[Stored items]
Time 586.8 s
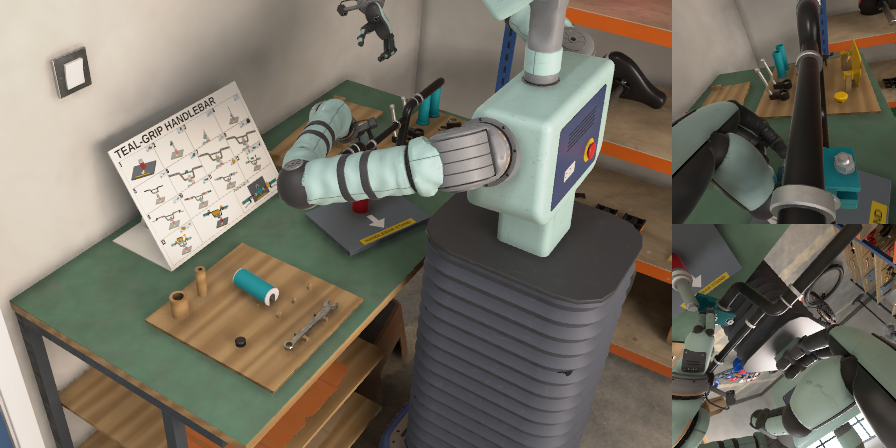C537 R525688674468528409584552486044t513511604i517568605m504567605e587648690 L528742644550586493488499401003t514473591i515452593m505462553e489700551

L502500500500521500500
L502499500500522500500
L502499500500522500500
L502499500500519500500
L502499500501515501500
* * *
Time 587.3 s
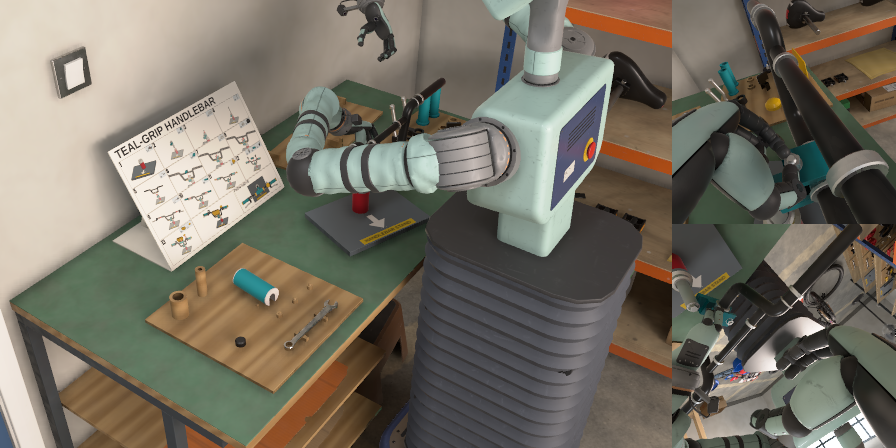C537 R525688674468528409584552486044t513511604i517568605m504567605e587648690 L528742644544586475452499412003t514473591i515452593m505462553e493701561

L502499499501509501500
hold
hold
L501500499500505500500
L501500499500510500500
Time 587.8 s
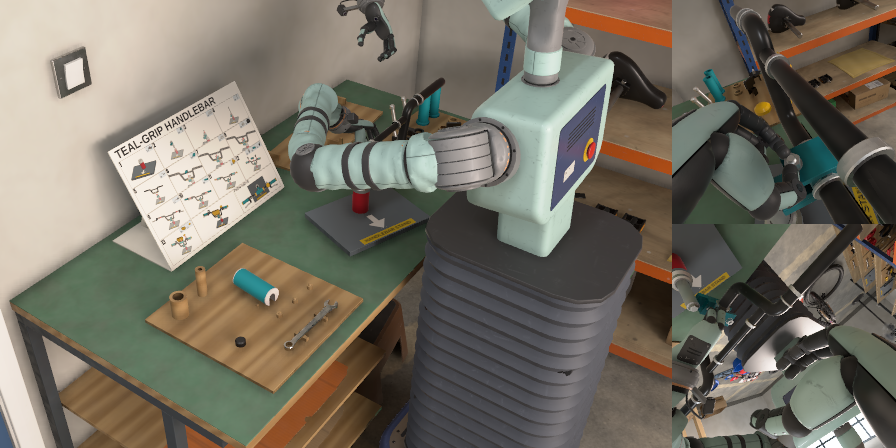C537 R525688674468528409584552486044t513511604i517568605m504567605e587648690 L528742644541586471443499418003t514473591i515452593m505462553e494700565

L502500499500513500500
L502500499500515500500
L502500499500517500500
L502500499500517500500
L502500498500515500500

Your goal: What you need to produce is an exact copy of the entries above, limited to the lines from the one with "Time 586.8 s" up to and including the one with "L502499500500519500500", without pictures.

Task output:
Time 586.8 s
C537 R525688674468528409584552486044t513511604i517568605m504567605e587648690 L528742644550586493488499401003t514473591i515452593m505462553e489700551

L502500500500521500500
L502499500500522500500
L502499500500522500500
L502499500500519500500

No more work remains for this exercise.